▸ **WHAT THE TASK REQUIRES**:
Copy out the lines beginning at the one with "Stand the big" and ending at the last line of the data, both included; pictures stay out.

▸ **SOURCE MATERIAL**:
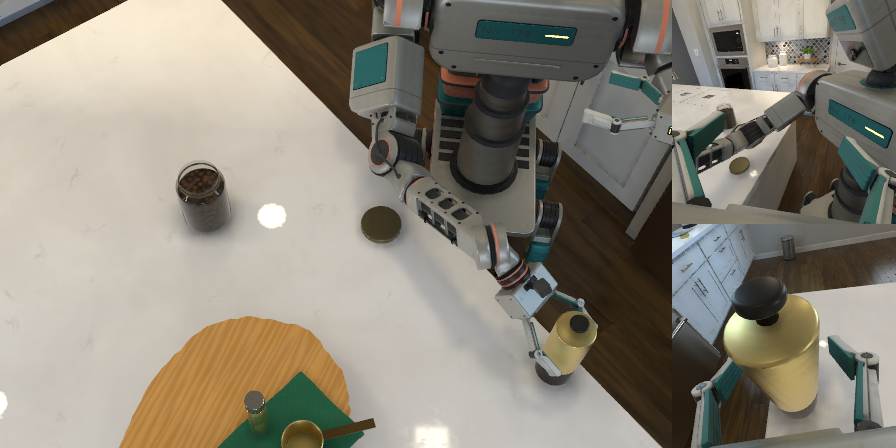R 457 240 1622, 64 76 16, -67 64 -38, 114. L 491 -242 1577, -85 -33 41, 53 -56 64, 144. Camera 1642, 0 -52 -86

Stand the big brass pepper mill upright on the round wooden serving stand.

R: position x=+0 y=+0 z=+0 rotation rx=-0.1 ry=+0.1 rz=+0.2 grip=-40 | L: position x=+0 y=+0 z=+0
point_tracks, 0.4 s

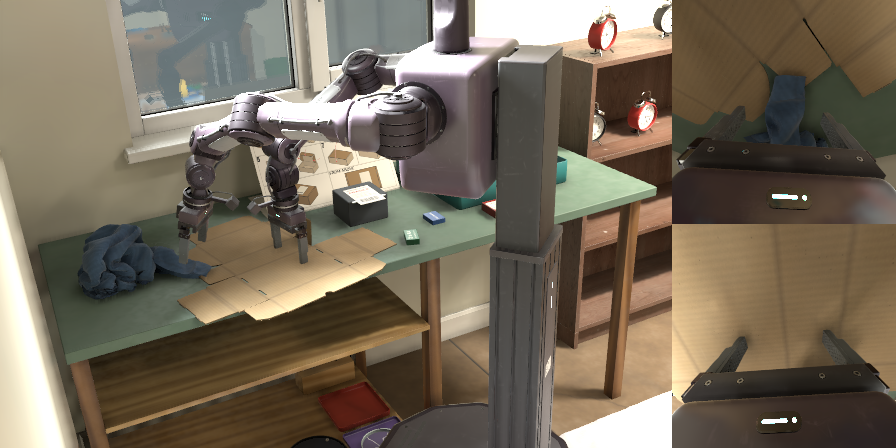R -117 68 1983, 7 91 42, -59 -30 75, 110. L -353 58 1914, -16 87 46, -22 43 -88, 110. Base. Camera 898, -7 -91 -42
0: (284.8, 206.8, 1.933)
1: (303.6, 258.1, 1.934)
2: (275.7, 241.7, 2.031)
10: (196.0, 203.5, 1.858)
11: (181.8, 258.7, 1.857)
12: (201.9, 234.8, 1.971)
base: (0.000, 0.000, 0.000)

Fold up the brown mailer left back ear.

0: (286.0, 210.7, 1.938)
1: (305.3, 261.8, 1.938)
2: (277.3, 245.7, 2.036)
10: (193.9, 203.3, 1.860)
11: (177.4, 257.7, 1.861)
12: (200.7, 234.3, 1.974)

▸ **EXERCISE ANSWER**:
Stand the big brass pepper mill upright on the round wooden serving stand.

R: position x=+0 y=+0 z=+0 rotation rx=-0.1 ry=+0.1 rz=+0.2 grip=-40 | L: position x=+0 y=+0 z=+0
point_tracks, 0.4 s

R -117 68 1983, 7 91 42, -59 -30 75, 110. L -353 58 1914, -16 87 46, -22 43 -88, 110. Base. Camera 898, -7 -91 -42
0: (284.8, 206.8, 1.933)
1: (303.6, 258.1, 1.934)
2: (275.7, 241.7, 2.031)
10: (196.0, 203.5, 1.858)
11: (181.8, 258.7, 1.857)
12: (201.9, 234.8, 1.971)
base: (0.000, 0.000, 0.000)

Fold up the brown mailer left back ear.

0: (286.0, 210.7, 1.938)
1: (305.3, 261.8, 1.938)
2: (277.3, 245.7, 2.036)
10: (193.9, 203.3, 1.860)
11: (177.4, 257.7, 1.861)
12: (200.7, 234.3, 1.974)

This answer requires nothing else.